At that, I grinned widely at her. "I just mastered Chopsticks, which is always a crowd pleaser, so I think I'm good to go."

As promised, Phyllis gave me the list  the next day, and I gave her a box of chocolates for her help. Looking through the songs requested, I wondered which two were Addy's. I'd given her space this week, but she had approved the Piano and Pizza night.

"I think everyone here would appreciate something different," she'd said when I floated the idea out there. 

I was appreciating something different, too. The last two and a half years had been focused on me. It wasn't who I was but someone I'd turned into over that time. Fear, grief and selfishness didn't make a good combination for a good husband.

"I should have never let it get out of control," I said to my EAP therapist. Hannah had patience and compassion and an excellent figurative right hook when she wanted to catch your attention with truth.

"But you did and it did," she said. "The question is what you're doing about it."

"Right now I'm shifting my focus from me to Addy.

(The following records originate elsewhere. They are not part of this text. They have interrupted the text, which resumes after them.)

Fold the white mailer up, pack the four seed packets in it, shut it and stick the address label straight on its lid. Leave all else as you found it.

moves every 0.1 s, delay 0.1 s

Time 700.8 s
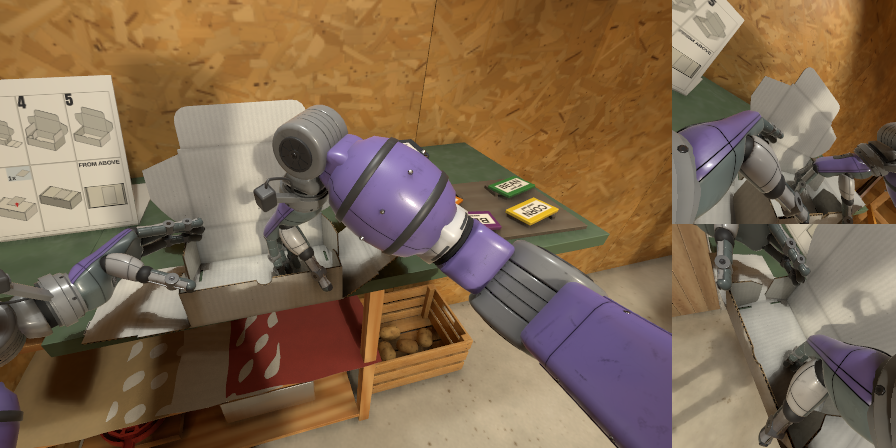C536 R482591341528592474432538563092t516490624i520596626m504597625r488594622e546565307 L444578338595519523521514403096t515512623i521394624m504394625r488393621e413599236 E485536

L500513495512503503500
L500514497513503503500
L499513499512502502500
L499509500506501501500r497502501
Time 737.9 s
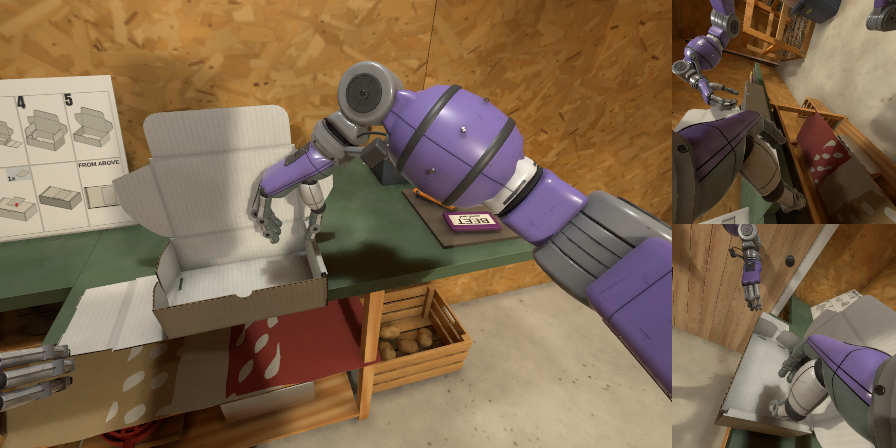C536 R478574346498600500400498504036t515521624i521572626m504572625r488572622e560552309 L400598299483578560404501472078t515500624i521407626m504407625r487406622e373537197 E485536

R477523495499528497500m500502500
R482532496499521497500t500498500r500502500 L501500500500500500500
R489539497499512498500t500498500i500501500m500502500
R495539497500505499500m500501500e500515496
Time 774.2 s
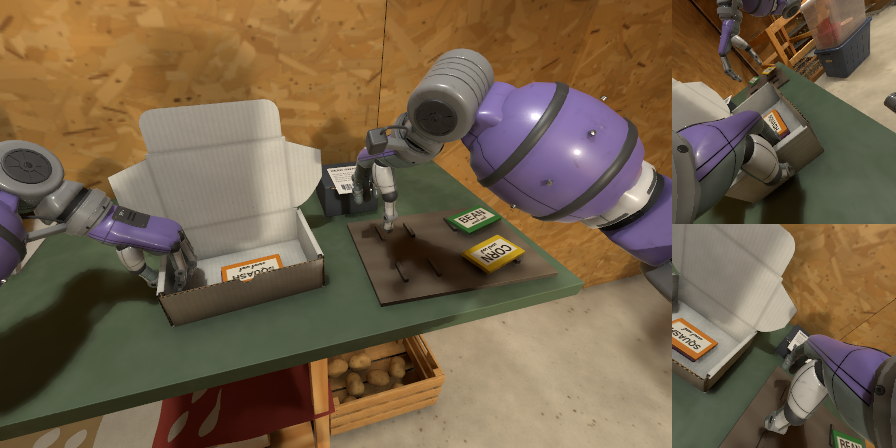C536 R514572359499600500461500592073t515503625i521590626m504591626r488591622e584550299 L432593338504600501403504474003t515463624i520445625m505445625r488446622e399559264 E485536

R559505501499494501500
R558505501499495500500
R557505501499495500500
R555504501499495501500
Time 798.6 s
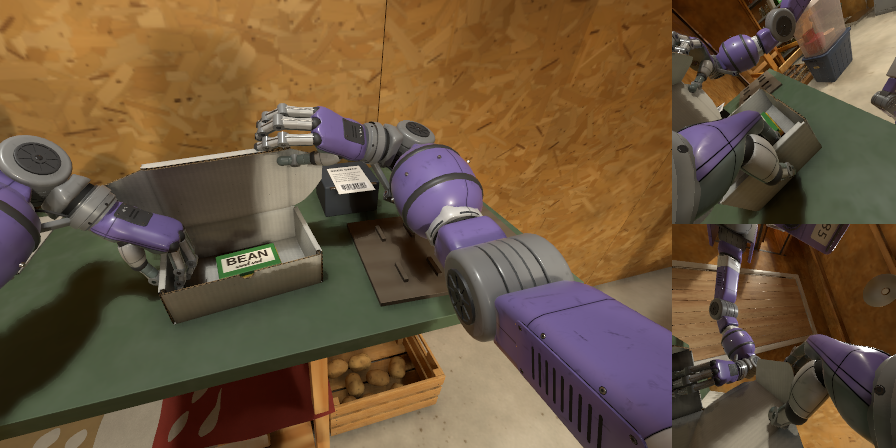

To our marriage."

"That's a good start."

"I just wish --"

"I know how this sentence ends since you mention it every session. You just wish it hadn't taken Addy getting hurt to figure things out."

"That's exactly what I was going to say because it burns."

"I understand, but that kind of thinking isn't helpful, Challen. You have a mindset that there's some acceptable list of reasons to change, where some are more valid than others. Nobody with an ounce of sense or compassion is standing around with a checklist saying, Oops! Nope, sorry, that is not a valid reason to change your behavior. Please make a selection from our list of acceptable options to change, otherwise your change will not count."